There have been plenty of positive signs at Leeds so far this season but progress is coming at a slow pace.
It's been a mixed start for Uwe Rosler at Leeds United since succeeding Neil Redfearn over the summer. At any other club, Rosler's achievements to date would be considered a base to move forward from.
But, under Massimo Cellino at Elland Road - or any of the Italian's other clubs in the past, coaches generally aren't given the time to prove themselves. Adam Pearson's exit as executive director may have been his own choice but, if not, it suggests the Leeds owner is in the mood for change once more.
That provides a good basis to review Rosler's work so far. Only having lost once in the Championship will work to his credit. Equally, though, just the one win - with a number of games drawn from winning positions - won't...
Already, Rosler looks to have got the best out of Chris Wood and Stuart Dallas, two of United's summer signings, while the 46-year-old has also been spoken of highly by figures such as Sol Bamba, Kalvin Phillips and more.
The German appears liked, has created a good sense of competition in midfield and has made the players fitter, clearly letting them all know exactly what he expects in every aspect of his playing system.
Rosler has, too, been able to influence games with effective substitutions, balancing the need to get injured players back to full fitness with the need to use them in games where Leeds have initially struggled.
Rosler's rigidity in the job, however, has by now been well documented. The German has shown similar signs to those displayed in his previous jobs, batting away reasonable questions from reporters about why a football manager isn't willing to offer up a different option/system.
The Leeds boss's dedication to his 'philosophy' looks like it will always prove more costly than beneficial, while he has always been quick to state that he was right to make a certain selection - often when fans have completely disagreed.
Rosler has also still failed to address one of United's biggest problems from last season in that they simply don't score much. Obviously, the 46-year-old is dealing with a thin squad who don't possess too many alternatives up front. But his reluctance to use Mirco Antenucci has only acted against him, while Lee Erwin has also been left in the dark.

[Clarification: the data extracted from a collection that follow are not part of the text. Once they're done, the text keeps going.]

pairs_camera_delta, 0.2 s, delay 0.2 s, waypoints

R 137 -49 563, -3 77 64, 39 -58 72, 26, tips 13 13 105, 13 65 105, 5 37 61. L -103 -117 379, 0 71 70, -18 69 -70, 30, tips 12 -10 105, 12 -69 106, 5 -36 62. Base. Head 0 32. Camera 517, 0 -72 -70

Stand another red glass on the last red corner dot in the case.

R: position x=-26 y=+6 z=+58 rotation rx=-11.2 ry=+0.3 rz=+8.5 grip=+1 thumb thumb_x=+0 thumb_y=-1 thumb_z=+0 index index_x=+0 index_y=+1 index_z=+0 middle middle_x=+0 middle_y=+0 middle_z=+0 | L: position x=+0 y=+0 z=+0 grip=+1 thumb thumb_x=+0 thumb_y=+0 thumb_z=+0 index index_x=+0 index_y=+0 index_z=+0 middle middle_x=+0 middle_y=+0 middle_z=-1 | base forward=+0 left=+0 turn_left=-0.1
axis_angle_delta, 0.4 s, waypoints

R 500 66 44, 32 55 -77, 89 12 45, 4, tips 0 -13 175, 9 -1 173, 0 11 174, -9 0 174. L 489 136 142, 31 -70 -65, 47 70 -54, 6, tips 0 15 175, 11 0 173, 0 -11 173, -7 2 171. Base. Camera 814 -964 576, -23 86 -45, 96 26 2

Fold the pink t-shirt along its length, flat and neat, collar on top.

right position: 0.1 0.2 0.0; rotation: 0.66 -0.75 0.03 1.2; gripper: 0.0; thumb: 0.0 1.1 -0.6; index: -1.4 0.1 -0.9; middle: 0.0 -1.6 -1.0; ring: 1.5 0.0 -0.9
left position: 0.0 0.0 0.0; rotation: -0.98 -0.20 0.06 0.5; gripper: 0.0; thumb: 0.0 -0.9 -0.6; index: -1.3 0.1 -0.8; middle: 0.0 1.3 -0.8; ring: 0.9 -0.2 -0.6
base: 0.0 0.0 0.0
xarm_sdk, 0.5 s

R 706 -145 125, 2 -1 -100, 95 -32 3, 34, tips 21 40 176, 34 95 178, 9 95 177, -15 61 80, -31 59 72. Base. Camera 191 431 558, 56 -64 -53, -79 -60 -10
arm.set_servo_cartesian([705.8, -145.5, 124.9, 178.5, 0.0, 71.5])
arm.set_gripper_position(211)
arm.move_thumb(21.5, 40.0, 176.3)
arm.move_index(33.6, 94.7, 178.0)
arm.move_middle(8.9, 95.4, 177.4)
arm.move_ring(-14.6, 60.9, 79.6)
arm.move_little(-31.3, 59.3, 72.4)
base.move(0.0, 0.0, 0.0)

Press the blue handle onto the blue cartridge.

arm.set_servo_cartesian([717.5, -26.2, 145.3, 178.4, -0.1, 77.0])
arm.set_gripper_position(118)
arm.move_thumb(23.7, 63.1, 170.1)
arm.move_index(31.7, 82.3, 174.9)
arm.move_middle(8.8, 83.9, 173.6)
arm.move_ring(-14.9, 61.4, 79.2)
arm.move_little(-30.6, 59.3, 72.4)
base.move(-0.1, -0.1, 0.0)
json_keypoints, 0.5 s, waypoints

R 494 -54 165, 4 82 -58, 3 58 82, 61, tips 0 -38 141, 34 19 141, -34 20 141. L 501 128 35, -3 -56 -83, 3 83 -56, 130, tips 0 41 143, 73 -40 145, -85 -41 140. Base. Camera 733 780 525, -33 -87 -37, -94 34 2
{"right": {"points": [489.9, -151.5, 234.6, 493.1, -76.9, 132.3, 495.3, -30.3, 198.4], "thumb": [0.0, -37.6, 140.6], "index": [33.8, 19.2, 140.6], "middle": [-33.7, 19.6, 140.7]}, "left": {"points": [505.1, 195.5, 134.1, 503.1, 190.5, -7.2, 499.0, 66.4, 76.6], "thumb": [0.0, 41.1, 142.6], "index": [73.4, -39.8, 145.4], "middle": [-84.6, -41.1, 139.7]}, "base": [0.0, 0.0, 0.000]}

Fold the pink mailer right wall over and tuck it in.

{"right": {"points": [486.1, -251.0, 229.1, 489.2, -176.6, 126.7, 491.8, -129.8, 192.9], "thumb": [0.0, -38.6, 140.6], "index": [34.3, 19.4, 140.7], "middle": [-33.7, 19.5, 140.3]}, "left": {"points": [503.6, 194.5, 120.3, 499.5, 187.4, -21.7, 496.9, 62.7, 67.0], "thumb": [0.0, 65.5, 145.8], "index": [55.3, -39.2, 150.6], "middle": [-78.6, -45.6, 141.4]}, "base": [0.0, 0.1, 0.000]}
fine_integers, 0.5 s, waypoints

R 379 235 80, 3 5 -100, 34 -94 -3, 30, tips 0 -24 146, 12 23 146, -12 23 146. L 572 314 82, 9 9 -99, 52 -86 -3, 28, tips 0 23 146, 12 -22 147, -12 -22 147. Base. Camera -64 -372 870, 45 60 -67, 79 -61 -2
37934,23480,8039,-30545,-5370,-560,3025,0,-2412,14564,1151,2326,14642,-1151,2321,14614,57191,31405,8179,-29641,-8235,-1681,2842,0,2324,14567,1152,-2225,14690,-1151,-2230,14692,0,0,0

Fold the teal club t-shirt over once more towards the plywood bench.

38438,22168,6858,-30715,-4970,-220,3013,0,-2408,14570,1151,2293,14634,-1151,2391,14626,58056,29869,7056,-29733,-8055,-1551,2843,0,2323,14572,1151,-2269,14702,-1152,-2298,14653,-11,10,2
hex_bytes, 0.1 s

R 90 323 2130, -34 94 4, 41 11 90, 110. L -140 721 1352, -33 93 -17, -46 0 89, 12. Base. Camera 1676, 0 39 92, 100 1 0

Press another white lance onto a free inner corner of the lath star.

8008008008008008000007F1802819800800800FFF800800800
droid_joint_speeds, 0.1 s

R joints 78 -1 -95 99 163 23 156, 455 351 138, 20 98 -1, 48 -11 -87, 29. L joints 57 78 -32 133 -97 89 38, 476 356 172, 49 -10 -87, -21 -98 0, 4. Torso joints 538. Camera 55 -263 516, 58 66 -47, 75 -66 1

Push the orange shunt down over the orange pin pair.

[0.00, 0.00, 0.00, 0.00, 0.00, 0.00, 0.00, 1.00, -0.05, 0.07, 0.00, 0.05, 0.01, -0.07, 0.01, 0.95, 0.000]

Rosler has produced a lot of talk and, if he is still at Leeds with the club constantly drawing in a month or two, that talk will have proved unfounded. But the German has certainly got on with things well for the most part, improving the basics and bringing back a semblance of identity for United. Barring a couple of poor performances, Leeds have generally looked solid. It's all simply about whether this rate of progress is quick enough for Cellino.